Coral Protocol has officially launched Coral V1, a major upgrade introducing remote, production-ready software agents designed to streamline multi-agent deployment across blockchain ecosystems. The release marks a significant step toward practical, scalable AI systems that can collaborate, automate tasks, and operate across distributed environments.
The new system allows developers to rent, customize, or integrate remote agents with their own local setups. These agents operate independently while maintaining full transparency, with every decision and action recorded through threads and telemetry inside Coral Studio, giving builders clear oversight of agent behavior.
Remote Agents Go Live Through the Coral Registry
A key feature in Coral V1 is the Coral Registry, a marketplace where developers can publish their agents and automatically receive payouts each time those agents are used. This structure gives contributors direct economic incentives, addressing long-standing challenges around compensation in AI development.
The launch introduces full support for:
- •Agent creation
- •Agent acquisition
- •Agent configuration
- •Secure settlement through Solana-powered on-chain payments
These agents can also work together as specialized teams — a shift from traditional frameworks that treated agents as simple functions. Coral Protocol’s approach allows developers to build systems that more closely resemble real-world organizational workflows, with defined roles, processes, and communication rules.
Coral V1 embodies our vision of an AI ecosystem where specialized agents collaborate to accomplish virtually anything.
Fixing Long-Standing Problems in Multi-Agent AI
Multi-agent systems have historically been difficult to deploy on-chain due to:
- •High infrastructure overhead
- •Poor interoperability
- •Lack of standardized communication
- •No reliable compensation model for agent creators
Coral V1 addresses these shortcomings by enabling remote agents that operate within a shared framework and can coordinate without developers managing complex back-end infrastructure.
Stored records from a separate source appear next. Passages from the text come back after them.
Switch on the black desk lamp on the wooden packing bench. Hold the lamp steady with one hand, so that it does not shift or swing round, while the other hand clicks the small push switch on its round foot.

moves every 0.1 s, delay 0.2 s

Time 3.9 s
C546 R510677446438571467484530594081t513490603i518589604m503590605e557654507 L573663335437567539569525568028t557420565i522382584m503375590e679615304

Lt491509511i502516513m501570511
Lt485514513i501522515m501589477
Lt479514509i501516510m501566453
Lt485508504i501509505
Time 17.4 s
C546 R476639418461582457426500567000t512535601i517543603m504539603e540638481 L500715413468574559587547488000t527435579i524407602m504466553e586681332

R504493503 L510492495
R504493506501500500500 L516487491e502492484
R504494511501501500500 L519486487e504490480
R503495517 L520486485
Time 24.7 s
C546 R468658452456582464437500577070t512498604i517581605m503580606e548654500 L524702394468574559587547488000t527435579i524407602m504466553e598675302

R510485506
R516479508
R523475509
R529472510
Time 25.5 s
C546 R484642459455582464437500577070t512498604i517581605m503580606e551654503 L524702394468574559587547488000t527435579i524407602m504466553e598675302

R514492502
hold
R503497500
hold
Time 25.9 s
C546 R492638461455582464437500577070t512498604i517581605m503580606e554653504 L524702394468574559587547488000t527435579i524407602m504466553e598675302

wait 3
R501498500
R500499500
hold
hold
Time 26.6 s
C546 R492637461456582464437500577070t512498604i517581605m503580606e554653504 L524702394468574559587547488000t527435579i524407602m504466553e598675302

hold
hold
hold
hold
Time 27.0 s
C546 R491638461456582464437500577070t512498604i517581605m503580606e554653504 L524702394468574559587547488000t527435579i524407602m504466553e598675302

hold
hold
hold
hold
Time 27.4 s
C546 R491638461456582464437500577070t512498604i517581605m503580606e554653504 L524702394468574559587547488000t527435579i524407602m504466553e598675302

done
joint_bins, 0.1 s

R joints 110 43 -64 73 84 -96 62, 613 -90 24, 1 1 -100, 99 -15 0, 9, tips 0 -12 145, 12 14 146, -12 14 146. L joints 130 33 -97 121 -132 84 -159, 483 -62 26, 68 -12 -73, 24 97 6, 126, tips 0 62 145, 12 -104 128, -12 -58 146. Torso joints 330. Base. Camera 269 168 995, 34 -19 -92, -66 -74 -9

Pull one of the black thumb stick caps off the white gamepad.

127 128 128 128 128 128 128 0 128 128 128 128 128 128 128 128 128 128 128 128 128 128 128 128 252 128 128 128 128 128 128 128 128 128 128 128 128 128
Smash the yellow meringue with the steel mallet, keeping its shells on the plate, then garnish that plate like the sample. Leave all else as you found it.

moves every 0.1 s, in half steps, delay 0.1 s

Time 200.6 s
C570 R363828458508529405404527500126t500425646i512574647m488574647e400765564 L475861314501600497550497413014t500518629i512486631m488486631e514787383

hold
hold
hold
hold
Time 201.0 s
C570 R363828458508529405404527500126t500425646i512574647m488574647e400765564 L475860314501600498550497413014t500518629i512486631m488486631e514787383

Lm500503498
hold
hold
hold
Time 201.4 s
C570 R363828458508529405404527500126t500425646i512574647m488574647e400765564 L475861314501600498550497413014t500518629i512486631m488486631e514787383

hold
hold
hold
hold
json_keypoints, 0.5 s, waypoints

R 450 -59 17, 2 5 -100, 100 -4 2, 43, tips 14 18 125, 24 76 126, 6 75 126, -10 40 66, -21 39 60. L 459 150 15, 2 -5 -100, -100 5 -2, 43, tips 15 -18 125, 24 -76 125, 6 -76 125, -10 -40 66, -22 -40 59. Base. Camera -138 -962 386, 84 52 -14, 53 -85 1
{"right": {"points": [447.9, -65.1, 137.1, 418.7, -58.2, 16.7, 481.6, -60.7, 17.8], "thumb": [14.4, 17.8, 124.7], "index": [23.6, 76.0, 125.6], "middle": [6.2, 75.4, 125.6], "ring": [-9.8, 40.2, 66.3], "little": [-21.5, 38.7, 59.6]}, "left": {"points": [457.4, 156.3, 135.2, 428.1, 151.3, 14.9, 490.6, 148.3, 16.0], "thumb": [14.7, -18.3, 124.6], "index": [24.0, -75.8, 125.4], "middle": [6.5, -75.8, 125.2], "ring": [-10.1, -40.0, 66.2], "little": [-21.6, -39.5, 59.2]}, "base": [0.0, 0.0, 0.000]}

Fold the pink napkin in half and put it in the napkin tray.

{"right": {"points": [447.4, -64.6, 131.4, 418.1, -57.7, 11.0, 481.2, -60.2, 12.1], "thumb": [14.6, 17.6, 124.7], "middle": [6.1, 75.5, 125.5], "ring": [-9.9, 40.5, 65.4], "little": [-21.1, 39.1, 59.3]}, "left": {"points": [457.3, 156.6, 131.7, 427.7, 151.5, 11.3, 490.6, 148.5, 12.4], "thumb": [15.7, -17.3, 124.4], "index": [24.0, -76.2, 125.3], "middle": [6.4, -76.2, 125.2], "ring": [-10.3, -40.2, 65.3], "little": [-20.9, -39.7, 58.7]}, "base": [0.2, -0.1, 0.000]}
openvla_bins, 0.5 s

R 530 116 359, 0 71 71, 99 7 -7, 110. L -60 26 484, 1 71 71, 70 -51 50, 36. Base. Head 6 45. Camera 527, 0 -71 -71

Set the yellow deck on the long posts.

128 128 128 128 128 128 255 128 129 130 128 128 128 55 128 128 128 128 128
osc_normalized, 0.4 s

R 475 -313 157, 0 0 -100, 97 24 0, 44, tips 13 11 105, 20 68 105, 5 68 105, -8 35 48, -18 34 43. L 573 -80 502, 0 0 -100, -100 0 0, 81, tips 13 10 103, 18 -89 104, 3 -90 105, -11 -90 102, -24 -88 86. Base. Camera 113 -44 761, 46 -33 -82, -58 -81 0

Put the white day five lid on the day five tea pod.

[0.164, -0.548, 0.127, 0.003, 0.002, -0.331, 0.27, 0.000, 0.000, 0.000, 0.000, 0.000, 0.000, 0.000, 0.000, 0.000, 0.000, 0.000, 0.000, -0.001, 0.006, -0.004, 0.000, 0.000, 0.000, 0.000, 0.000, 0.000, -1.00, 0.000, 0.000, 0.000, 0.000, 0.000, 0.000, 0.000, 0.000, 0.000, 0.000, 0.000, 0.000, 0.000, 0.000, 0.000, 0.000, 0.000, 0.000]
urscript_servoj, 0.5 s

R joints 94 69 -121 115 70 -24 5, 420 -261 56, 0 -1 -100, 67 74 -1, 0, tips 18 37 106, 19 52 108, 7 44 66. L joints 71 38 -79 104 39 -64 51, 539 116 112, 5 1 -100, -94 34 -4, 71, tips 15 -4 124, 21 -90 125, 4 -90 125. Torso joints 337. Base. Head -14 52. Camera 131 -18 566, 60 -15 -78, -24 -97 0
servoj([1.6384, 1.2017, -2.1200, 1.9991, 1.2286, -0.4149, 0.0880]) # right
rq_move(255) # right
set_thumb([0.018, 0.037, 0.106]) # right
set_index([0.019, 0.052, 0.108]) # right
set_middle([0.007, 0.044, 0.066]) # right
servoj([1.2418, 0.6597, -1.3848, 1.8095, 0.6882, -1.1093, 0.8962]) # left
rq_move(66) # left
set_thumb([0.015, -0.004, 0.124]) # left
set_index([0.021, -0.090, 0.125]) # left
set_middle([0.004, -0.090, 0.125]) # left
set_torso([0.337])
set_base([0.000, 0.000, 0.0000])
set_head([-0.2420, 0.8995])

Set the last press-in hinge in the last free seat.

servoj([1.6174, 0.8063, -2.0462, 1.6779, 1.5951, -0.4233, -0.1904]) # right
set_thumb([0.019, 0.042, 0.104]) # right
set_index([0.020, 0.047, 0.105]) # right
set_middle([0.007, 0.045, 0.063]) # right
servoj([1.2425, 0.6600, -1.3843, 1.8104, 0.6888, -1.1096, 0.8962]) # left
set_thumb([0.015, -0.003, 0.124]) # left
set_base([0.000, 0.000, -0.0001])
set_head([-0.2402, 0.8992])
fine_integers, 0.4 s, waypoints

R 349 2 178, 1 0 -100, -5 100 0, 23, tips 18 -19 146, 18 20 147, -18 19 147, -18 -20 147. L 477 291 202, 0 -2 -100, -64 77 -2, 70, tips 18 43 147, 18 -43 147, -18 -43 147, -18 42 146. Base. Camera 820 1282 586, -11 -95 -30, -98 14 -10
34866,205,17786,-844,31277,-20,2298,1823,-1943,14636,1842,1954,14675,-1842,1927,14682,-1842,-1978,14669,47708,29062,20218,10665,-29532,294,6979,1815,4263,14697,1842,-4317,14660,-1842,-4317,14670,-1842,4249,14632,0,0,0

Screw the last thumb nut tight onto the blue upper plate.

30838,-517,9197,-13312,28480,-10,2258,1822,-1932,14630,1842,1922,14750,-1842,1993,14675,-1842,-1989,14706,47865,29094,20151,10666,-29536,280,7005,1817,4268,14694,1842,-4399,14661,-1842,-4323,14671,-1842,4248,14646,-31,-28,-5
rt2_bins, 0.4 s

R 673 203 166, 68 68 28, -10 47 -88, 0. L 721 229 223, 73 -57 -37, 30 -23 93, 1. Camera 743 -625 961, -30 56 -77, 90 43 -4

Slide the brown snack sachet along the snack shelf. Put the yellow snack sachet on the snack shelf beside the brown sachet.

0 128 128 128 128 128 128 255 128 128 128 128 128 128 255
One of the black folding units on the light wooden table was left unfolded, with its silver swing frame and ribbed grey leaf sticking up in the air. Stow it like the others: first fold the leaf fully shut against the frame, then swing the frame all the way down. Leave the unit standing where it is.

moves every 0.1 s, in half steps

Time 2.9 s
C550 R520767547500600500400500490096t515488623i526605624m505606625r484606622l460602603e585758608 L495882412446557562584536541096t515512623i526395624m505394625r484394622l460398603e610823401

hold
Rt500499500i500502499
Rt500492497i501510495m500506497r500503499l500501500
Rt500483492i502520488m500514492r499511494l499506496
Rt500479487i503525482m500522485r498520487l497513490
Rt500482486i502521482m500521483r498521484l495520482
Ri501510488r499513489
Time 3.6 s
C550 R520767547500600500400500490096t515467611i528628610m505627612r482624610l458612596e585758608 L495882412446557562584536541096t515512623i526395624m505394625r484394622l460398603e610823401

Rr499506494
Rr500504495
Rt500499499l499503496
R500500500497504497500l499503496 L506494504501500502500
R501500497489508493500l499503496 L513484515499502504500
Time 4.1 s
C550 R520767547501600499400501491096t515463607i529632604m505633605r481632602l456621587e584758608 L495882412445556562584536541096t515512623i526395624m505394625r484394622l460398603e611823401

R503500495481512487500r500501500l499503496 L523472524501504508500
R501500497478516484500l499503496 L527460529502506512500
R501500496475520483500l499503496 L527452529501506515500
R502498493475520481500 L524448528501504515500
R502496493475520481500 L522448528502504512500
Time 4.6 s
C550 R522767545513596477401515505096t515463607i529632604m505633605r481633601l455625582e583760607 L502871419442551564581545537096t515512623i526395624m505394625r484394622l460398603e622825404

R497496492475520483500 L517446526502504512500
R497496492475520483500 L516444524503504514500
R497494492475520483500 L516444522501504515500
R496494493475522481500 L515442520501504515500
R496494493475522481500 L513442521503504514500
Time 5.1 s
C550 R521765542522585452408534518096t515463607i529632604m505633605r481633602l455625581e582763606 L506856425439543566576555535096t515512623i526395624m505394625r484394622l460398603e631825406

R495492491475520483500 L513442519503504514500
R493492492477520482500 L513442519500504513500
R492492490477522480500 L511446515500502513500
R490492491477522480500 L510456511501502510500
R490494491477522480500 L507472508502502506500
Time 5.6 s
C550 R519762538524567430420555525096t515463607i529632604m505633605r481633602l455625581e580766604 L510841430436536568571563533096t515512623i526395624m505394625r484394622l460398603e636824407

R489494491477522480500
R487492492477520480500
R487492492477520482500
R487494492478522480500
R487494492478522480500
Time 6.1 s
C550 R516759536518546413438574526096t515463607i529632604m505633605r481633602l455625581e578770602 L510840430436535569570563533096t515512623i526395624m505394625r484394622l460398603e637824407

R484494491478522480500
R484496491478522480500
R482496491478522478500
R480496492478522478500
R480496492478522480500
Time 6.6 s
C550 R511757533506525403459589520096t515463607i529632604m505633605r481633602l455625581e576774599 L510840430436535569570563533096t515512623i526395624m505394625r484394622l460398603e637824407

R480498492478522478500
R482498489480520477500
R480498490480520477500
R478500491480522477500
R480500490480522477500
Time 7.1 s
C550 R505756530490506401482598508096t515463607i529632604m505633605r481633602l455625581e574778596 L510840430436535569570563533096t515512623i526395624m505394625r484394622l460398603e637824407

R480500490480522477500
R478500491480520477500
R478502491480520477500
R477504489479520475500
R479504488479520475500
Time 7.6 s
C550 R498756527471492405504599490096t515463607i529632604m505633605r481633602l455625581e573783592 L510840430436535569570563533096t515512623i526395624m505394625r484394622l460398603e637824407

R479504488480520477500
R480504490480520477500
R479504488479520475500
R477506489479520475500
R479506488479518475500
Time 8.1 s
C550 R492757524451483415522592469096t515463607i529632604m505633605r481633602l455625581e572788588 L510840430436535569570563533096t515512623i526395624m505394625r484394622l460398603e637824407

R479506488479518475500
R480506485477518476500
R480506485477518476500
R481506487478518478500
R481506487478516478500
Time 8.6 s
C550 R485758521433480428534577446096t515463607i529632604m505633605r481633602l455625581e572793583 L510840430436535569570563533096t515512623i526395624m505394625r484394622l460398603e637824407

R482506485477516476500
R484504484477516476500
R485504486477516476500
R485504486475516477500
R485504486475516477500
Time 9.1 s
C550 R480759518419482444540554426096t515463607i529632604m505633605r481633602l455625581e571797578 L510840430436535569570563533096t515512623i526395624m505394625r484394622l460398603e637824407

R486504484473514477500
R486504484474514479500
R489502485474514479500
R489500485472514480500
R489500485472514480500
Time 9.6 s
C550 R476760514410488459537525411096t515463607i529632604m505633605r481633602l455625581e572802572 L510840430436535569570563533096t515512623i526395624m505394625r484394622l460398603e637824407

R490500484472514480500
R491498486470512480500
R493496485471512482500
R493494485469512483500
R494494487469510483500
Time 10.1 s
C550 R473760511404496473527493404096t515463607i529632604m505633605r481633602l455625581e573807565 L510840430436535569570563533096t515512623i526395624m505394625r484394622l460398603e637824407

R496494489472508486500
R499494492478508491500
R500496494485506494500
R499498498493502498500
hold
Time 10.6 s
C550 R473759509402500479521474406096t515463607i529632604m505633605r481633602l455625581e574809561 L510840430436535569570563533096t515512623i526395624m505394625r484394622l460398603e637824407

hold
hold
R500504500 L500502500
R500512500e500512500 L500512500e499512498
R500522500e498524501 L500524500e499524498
The system differs sharply from platforms like LangChain, which require callable algorithm-style agents. Coral instead allows developers to define interaction rules, letting agents operate more like departments in a business rather than isolated functions.
Performance Milestone and Ecosystem Growth
In August, Coral Protocol drew attention by outperforming Microsoft’s Magnetic UI by 34% on the GAIA benchmark, a rigorous suite that evaluates agents on complex reasoning, research, and real-world tasks. The results placed Coral ahead of several major AI players in agent performance.
CTO Caelum Forder said the results indicate that the “Internet of Agents” is no longer theoretical, encouraging developers to “Coralize” their systems for improved efficiency and lower costs.
The protocol has undergone substantial changes in 2025:
- •A rebrand from Ai23T
- •Launch of the CORAL token on Solana
- •Over 500% token growth since debut (despite being 40% below its ATH)
Coral’s roadmap for late 2025 includes:
- •Session Contracts
- •On-chain task coordination
- •Local Server and Agent Mesh tools for decentralized deployment
Together, these upgrades position Coral Protocol as a leading infrastructure project in the emerging AI-on-blockchain sector.